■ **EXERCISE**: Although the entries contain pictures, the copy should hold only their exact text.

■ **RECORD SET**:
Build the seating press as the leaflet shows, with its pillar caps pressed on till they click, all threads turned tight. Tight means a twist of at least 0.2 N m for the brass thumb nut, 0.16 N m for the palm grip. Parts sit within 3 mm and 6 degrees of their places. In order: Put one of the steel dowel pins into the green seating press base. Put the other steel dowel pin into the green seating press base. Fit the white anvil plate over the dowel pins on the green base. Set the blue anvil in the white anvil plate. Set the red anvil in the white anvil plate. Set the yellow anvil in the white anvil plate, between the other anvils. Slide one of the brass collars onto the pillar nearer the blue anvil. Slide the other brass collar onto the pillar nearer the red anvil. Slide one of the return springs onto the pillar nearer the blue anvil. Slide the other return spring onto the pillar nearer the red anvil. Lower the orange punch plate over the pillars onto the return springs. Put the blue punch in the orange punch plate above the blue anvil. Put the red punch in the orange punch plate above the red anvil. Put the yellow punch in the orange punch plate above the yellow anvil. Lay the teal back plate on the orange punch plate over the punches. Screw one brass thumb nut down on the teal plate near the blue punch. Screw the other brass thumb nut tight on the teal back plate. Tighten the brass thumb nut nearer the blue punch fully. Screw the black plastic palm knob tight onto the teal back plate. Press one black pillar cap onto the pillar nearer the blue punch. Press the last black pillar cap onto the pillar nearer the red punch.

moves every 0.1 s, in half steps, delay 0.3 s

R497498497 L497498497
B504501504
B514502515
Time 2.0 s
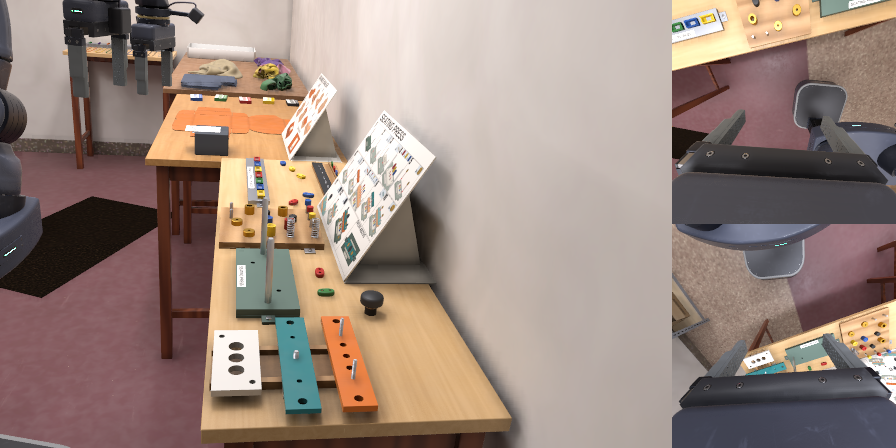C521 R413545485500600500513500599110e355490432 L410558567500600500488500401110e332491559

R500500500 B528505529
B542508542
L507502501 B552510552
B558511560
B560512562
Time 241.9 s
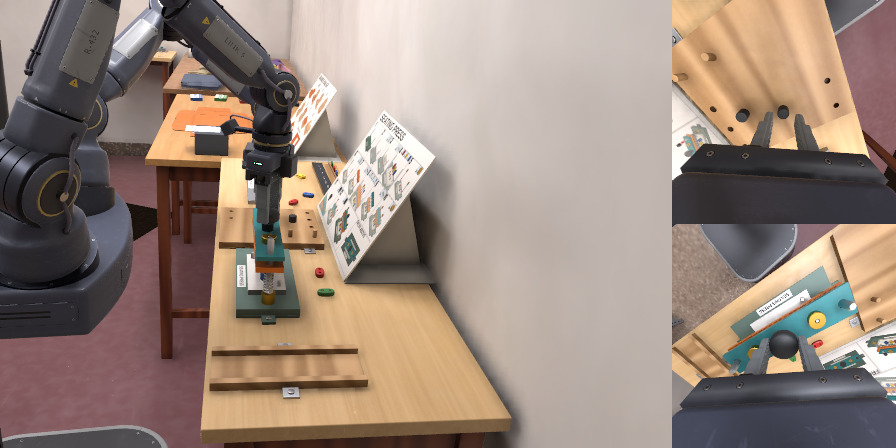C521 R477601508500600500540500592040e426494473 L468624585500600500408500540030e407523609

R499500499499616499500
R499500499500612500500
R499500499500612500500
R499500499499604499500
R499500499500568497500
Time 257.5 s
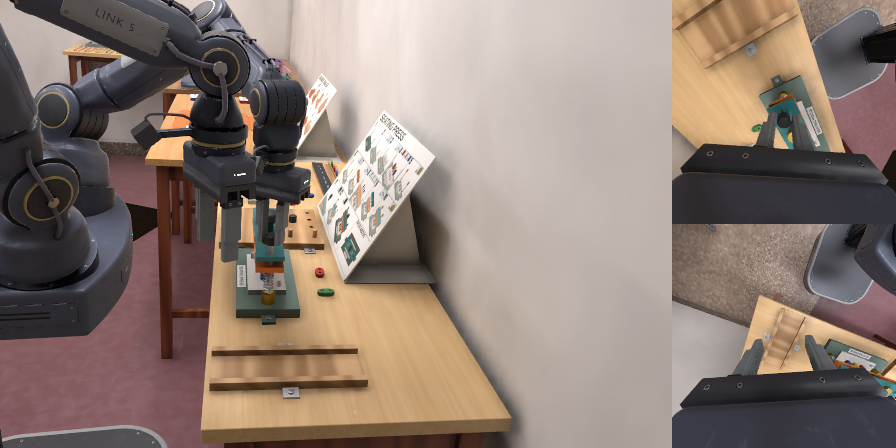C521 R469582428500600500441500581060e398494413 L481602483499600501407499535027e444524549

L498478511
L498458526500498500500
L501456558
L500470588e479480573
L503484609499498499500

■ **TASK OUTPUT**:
Build the seating press as the leaflet shows, with its pillar caps pressed on till they click, all threads turned tight. Tight means a twist of at least 0.2 N m for the brass thumb nut, 0.16 N m for the palm grip. Parts sit within 3 mm and 6 degrees of their places. In order: Put one of the steel dowel pins into the green seating press base. Put the other steel dowel pin into the green seating press base. Fit the white anvil plate over the dowel pins on the green base. Set the blue anvil in the white anvil plate. Set the red anvil in the white anvil plate. Set the yellow anvil in the white anvil plate, between the other anvils. Slide one of the brass collars onto the pillar nearer the blue anvil. Slide the other brass collar onto the pillar nearer the red anvil. Slide one of the return springs onto the pillar nearer the blue anvil. Slide the other return spring onto the pillar nearer the red anvil. Lower the orange punch plate over the pillars onto the return springs. Put the blue punch in the orange punch plate above the blue anvil. Put the red punch in the orange punch plate above the red anvil. Put the yellow punch in the orange punch plate above the yellow anvil. Lay the teal back plate on the orange punch plate over the punches. Screw one brass thumb nut down on the teal plate near the blue punch. Screw the other brass thumb nut tight on the teal back plate. Tighten the brass thumb nut nearer the blue punch fully. Screw the black plastic palm knob tight onto the teal back plate. Press one black pillar cap onto the pillar nearer the blue punch. Press the last black pillar cap onto the pillar nearer the red punch.

moves every 0.1 s, in half steps, delay 0.3 s

R497498497 L497498497
B504501504
B514502515
Time 2.0 s
C521 R413545485500600500513500599110e355490432 L410558567500600500488500401110e332491559

R500500500 B528505529
B542508542
L507502501 B552510552
B558511560
B560512562
Time 241.9 s
C521 R477601508500600500540500592040e426494473 L468624585500600500408500540030e407523609

R499500499499616499500
R499500499500612500500
R499500499500612500500
R499500499499604499500
R499500499500568497500
Time 257.5 s
C521 R469582428500600500441500581060e398494413 L481602483499600501407499535027e444524549

L498478511
L498458526500498500500
L501456558
L500470588e479480573
L503484609499498499500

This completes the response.